Thanks to Jeffery C. Johnson of Pryor Cashman LLP for excellent legal guidance.
Thanks to Marc Goldleaf at Second Thought, Inc for general web artistry and awesomeness.
Thanks to Susie Felber, whose generous support helped me find the door to the world of romance writing.
Thanks to Melissa Johnson, whose editorial insight made me a better writer and made this a much stronger story.
Thanks to Carina Press for giving a first shot to this unseasoned author.
Thanks to Carolyn Davis, Rachael Nachtwey and Amy Sitar for taking such good care of my children while I wrote this.
Thanks to Tammy Rogers, Kathy Rogers-Carroll and Heidi Goldleaf, the sisters I keep growing up with.
Thanks to Ursula Rogers for many years of great talks about books.
Thanks to Anne Kadet, Lisa Hinshaw and Leah Nelson for friendship and inspiration.

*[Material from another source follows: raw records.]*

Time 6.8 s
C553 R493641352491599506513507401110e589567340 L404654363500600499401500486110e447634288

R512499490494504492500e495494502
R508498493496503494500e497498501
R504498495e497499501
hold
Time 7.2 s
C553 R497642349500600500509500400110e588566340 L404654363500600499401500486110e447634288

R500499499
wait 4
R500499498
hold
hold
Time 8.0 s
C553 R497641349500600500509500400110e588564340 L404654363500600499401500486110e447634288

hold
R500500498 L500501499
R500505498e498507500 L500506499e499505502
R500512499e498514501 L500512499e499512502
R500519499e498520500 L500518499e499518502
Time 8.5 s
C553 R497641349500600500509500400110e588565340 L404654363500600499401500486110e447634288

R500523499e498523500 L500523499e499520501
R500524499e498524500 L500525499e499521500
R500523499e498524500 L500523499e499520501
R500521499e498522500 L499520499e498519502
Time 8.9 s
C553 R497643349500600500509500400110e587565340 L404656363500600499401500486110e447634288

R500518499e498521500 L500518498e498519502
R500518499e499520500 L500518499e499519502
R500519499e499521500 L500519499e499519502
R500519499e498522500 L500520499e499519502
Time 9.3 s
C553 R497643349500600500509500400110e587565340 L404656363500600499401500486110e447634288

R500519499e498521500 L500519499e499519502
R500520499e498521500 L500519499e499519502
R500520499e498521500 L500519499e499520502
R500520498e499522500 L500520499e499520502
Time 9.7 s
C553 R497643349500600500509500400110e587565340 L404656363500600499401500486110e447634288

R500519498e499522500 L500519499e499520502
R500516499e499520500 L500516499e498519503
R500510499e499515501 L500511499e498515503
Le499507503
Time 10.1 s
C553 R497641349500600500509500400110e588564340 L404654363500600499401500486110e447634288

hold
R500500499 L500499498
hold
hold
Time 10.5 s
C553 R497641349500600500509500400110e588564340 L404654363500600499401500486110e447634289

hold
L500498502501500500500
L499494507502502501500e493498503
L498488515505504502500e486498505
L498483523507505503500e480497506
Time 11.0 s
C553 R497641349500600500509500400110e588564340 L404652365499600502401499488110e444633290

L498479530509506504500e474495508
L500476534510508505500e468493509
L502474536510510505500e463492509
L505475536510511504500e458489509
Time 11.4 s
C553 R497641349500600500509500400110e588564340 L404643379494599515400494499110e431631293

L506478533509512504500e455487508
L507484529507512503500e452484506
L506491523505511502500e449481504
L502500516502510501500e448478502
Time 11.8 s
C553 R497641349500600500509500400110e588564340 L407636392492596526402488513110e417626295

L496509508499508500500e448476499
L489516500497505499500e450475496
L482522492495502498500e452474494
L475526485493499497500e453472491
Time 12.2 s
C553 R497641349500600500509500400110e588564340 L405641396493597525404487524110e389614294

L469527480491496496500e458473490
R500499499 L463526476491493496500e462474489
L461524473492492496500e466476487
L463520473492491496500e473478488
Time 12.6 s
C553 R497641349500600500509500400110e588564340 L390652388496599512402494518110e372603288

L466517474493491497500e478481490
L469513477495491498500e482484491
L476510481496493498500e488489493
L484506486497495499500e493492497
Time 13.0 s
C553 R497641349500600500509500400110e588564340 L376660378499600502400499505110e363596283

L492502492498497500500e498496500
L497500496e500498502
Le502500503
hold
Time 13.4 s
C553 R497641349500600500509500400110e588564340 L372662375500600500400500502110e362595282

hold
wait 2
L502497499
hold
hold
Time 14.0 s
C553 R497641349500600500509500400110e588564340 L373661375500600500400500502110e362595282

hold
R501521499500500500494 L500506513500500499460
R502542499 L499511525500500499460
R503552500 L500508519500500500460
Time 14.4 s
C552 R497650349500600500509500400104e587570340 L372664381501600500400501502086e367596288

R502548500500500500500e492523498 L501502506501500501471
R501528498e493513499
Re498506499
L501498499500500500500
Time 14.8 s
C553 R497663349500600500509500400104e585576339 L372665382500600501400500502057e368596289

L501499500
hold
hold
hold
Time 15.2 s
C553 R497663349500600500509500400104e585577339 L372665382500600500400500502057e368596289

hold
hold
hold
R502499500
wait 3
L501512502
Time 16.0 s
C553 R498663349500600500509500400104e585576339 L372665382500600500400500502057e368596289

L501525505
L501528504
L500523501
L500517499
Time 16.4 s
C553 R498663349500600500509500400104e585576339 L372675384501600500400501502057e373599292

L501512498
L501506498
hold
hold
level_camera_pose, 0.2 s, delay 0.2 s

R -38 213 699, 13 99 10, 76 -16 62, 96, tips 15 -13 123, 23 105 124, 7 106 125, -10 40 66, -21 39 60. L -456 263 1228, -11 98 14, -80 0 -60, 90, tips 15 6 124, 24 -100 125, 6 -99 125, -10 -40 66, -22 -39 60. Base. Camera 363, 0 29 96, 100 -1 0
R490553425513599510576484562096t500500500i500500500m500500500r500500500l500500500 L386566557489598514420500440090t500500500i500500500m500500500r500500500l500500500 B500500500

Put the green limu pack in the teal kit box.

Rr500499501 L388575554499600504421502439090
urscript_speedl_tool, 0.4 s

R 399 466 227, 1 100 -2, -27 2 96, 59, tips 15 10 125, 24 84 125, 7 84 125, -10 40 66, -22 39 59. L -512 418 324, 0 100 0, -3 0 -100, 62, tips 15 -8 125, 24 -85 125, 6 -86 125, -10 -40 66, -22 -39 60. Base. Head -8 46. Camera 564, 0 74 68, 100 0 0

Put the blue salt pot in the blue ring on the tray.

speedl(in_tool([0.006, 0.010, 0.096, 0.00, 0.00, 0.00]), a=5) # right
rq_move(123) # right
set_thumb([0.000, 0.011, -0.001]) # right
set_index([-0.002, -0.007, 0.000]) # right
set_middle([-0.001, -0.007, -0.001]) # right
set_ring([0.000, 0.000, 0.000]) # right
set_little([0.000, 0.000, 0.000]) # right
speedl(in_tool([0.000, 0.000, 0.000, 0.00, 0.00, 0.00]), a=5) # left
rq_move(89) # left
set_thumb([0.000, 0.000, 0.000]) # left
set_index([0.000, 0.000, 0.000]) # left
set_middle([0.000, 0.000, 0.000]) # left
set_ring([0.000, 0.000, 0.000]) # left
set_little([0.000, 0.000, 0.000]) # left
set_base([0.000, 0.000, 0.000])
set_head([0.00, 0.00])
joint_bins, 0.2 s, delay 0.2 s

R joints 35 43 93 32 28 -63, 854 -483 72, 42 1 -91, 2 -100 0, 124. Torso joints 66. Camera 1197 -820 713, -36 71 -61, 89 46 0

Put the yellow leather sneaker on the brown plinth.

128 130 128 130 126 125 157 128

And finally, thanks to Kevin, who in addition to being a meticulous and perceptive reader, a loving partner and my best friend, continues to be the most compelling person I know.
Dedication
To Kevin
Voices rushed up the staircase, a shot of bubbles from deep under water.
“Tell me where you were.”
The door at the bottom of the stairs shook open. Jane’s clock glowed red on the nightstand.
“I have a right to know!”
Jane sat up in bed.
“You don’t have a right to shit.”
“Dennis!”
“Shut your mouth, Linda.”
His heavy work boots echoed across the kitchen floor. Jane pushed aside the blankets.
“I know you were with that whore.”
She ran down the stairs.
“I said shut your mouth!”
Jane stumbled out the door as his open hand shot out, cracking her mother across the face and knocking her down. He lunged forward and kicked her hard in the ribs. Curling into a ball, Linda shrank into the tile. Dennis sank his boot into her stomach, forcing the air out of her lungs.
“Dad!”
“Stay out of this, Jane.”
He kicked her mother’s face into the stove.
Jane grabbed his shirt, heaving against the bulk of his body, and he sprawled backward, shoving her into the wall. The plaster cracked where her head struck, crumbling and scattering on the floor.
Regaining his balance, he jabbed a blunt finger into her shoulder. “Don’t you lay a hand on me, little girl.” He breathed into her face and she tried not to recoil. He was sweating and the smell of him was nauseating.
She held up her hands. “Okay, Dad.”
He stopped to survey the scene before him—his wife on the floor, his daughter cringing—and nodded, satisfied. “Okay. Yeah. It’s her, you understand that? She doesn’t want to listen.” He used a forearm to wipe the sweat out of his eyes. “You go on back upstairs.”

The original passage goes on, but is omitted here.